Balkan Circuit
After the closure of the formalized migration corridor in 2016, a non-linear, fragmented, often circular movement has become a dominant characteristic of migration movements in the Balkans. The movement is founded on constant attempts to continue the journey or to stay anchored at a certain location, despite efforts from the border regime to prevent such actions with its system of pushbacks, pullbacks, readmissions, the Dublin regulation, etc. In contrast to the stereotypical representation of the Balkan route as unidirectional, the phrase the Balkan circuit or circle emphasizes the existence of much more complex forms of movement across the Western Balkan states to the European Union and back. The Western Balkan borderscape is crisscrossed by amenable, multidirectional and often capillary migration routes. These routes, which in many different ways cut through the territories of national states and the borders between them, are the product of increasingly intensive securitarian practices.

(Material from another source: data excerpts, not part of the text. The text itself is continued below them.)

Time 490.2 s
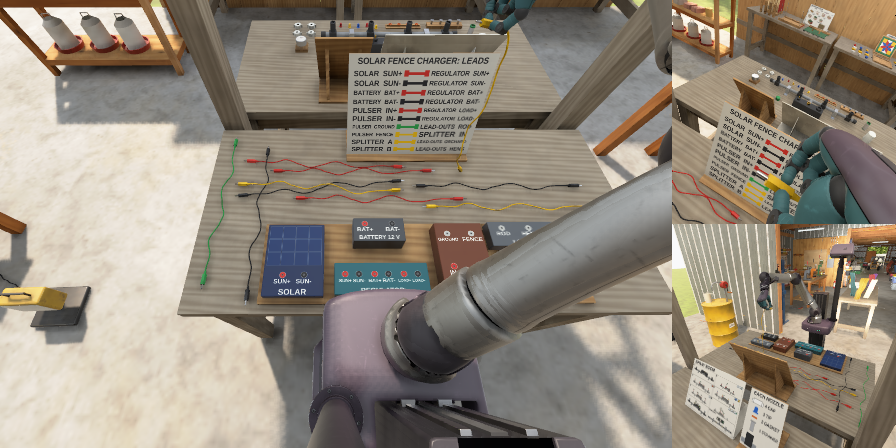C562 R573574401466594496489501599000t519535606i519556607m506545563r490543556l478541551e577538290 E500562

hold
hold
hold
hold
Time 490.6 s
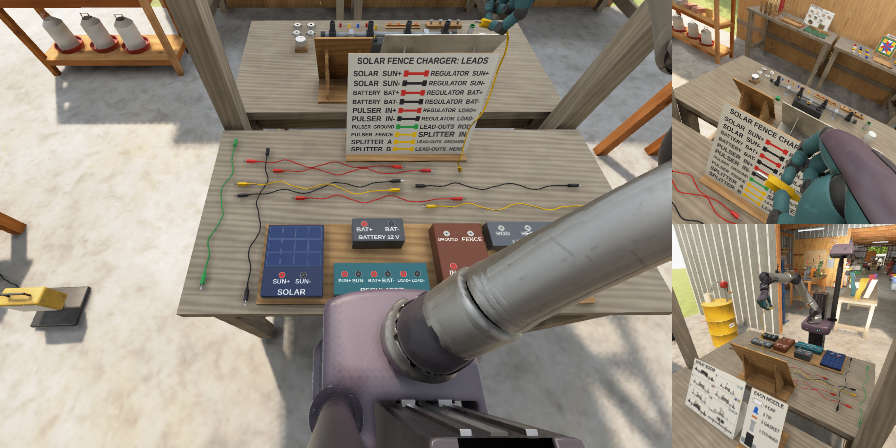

The concept does not refer to the circulation of people on the move exclusively, but also to the circulation of other actors in the migration processes, police officers, humanitarian organizations, activists, which are traversing from one location to another in accordance with the dynamics of migration movements and the political responses to them. Beside people, knowledge, solidarity practices, techniques and technologies of surveillance and movement control, protocols of reception, diverse narratives, etc. also go round the Balkan circuit, contributing to the complex picture of the peripheral, Western Balkan borderscape (Stojić Mitrović and Vilenica 2019).
1/7/2022
Literature
Stojić Mitrović, Marta and Ana Vilenica. 2019. “Enforcing and Disrupting Circular Movement in an EU Borderscape. Housingscaping in Serbia”. Citizenship Studies 23/6: 540-558.